Jez Higgins

Freelance software grandad
software created
extended or repaired


Follow me on Twitter
My code on GitHub
Talks & Presentations

Hire me
Contact

Older posts are available in the archive or through tags.

Feed

Thursday 06 August 2020 The Forest Road Reader, No 2.51 : STinC++ - archive contents, delete, print

STinC++ rewrites the programs in Software Tools in Pascal using C++

At the end of my last installment, I had archive creation going, albeit with mocked up input. Putting together inputs and expected outputs as inline strings quickly became rather tedious, and I extended out my tests to pick up test cases from the filesystem. Subsequently, I was able to reuse the same test cases to drive archive from the very top, passing in the command line arguments. I was even able to reuse code from compare to verify the program output.

With archive creation out the way, the next step seemed to be listing the contents. I followed that with removing files from the archive, and then printing a file to standard out, the -t, -d, and -p command line options. Recall that the archive format is a header line

-h- name size

followed by the file contents, the next header line and contents, and so on.

These three operations, which operate on an existing archive file, all have a similar shape

void table_archive(
  std::istream& archive_in,
  std::ostream& out
) {
  archive_in.peek();

  while (archive_in && !archive_in.eof()) {
    auto header_line = getline(archive_in);
    auto header = parse_header(header_line);

    out << header.name << '\t' << header.filesize << '\n';

    skip_entry(archive_in, header);

    archive_in.peek();
  }
} // table_archive

void delete_from_archive(
  std::istream& archive_in,
  std::vector<std::string> const& files_to_remove,
  std::ostream& archive_out
) {
  archive_in.peek();

  while (archive_in && !archive_in.eof()) {
    auto header_line = getline(archive_in);
    auto header = parse_header(header_line);

    if (of_interest(files_to_remove, header))
      skip_entry(archive_in, header);
    else {
      archive_out << header;
      copy_contents(archive_in, header, archive_out);
    }

    archive_in.peek();
  } // while ...
} // delete_from_archive

void print_files(
  std::istream& archive_in,
  std::vector<std::string> const& files,
  std::ostream& out
) {
  archive_in.peek();

  while(archive_in && !archive_in.eof()) {
    auto header_line = getline(archive_in);
    auto header = parse_header(header_line);

    if (of_interest(files, header))
      copy_contents(archive_in, header, out);
    else
      skip_entry(archive_in, header);

    archive_in.peek();
  } // while ...
} // print_files

Before I lined them up like this, I hadn’t realised just how similar they are. There’s a fairly obvious refactoring to do next time I touch the code.

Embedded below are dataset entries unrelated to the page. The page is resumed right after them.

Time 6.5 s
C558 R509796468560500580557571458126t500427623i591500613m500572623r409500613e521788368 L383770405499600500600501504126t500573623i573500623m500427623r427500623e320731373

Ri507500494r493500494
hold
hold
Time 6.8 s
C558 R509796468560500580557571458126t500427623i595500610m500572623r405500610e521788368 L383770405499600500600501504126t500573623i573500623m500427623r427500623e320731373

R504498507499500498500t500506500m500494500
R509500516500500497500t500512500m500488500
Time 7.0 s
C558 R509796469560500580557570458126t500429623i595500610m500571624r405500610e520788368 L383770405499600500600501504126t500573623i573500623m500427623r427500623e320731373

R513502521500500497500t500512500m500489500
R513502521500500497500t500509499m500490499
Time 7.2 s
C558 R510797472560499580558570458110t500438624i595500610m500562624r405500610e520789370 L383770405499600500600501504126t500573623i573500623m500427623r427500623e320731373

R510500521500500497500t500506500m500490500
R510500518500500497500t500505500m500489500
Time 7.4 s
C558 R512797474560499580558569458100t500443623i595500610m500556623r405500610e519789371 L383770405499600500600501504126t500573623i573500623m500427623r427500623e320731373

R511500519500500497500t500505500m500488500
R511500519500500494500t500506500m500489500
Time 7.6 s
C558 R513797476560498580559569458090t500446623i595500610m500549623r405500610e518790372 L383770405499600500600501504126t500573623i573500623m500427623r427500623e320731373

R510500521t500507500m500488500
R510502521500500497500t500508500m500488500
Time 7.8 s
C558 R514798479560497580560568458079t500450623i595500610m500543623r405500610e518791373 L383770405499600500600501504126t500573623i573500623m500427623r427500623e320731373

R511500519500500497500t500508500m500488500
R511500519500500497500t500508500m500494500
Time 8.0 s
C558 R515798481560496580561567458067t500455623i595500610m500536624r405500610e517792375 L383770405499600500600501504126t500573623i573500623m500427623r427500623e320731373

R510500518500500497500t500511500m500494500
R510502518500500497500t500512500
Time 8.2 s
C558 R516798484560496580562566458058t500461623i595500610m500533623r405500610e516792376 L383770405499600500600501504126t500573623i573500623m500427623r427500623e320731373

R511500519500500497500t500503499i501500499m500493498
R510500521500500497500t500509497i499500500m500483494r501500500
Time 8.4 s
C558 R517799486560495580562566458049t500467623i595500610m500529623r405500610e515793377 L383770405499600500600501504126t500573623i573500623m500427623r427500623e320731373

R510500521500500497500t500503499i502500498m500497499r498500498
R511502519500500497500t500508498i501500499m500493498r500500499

The archive_in.peek() is a cheeky lookahead that I’m using to set the end-of-file (technically end-of-input) flag before I try to read anything, rather than afterwards. Let’s imagine we’ve been churning through an archive file, and have just read the last header and contents. We now call archive_in.peek() which goes away and tries to find the next character of the input. There isn’t one, so the stream sets its end of file flag. Looping back up to the top of the while loop, we call archive_in.eof(), which now returns true causing us to break out of the loop. Without the peek(), that call to archive_in.eof() would return false because we hadn’t reached the end of the input yet. The subsequent call to getline() would hit end of input, so would return an empty string. We would then need to handle that inside the loop, and the whole thing starts to get a bit messy. I don’t think I’ve used peek() in this way before, but I wish I’d worked it out years ago.

Almost There

With the create, list contents, delete, and print operations complete, the archive program is almost complete, with only the extract and update operations to go. Extracting a file is essentially the same as printing, except we write to a file rather than to standard out. Updating can be achieved by, essentially, combining the operation of the delete and create operations. If first we remove the files to be updated from the archive, then append the new contents to the archive we’ll have successfully updated it. That’s what I reckon anyway. I’m off to find out.

Source Code

Source code for this program, indeed the whole project, is available in the stiX GitHub repository. archive is the sixth program of Chapter 3.

Library Reference

Endnotes

This whole endeavour relies on Software Tools in Pascal and Software Tools, both by Brian W Kernighan and PJ Plauger. I love these books and commend them to you. They’re both still in print, but new copies are, frankly, just ridiculously expensive. Happily, here are plenty of second-hand copies floating round, or you can borrow them from The Internet Archive using the links above.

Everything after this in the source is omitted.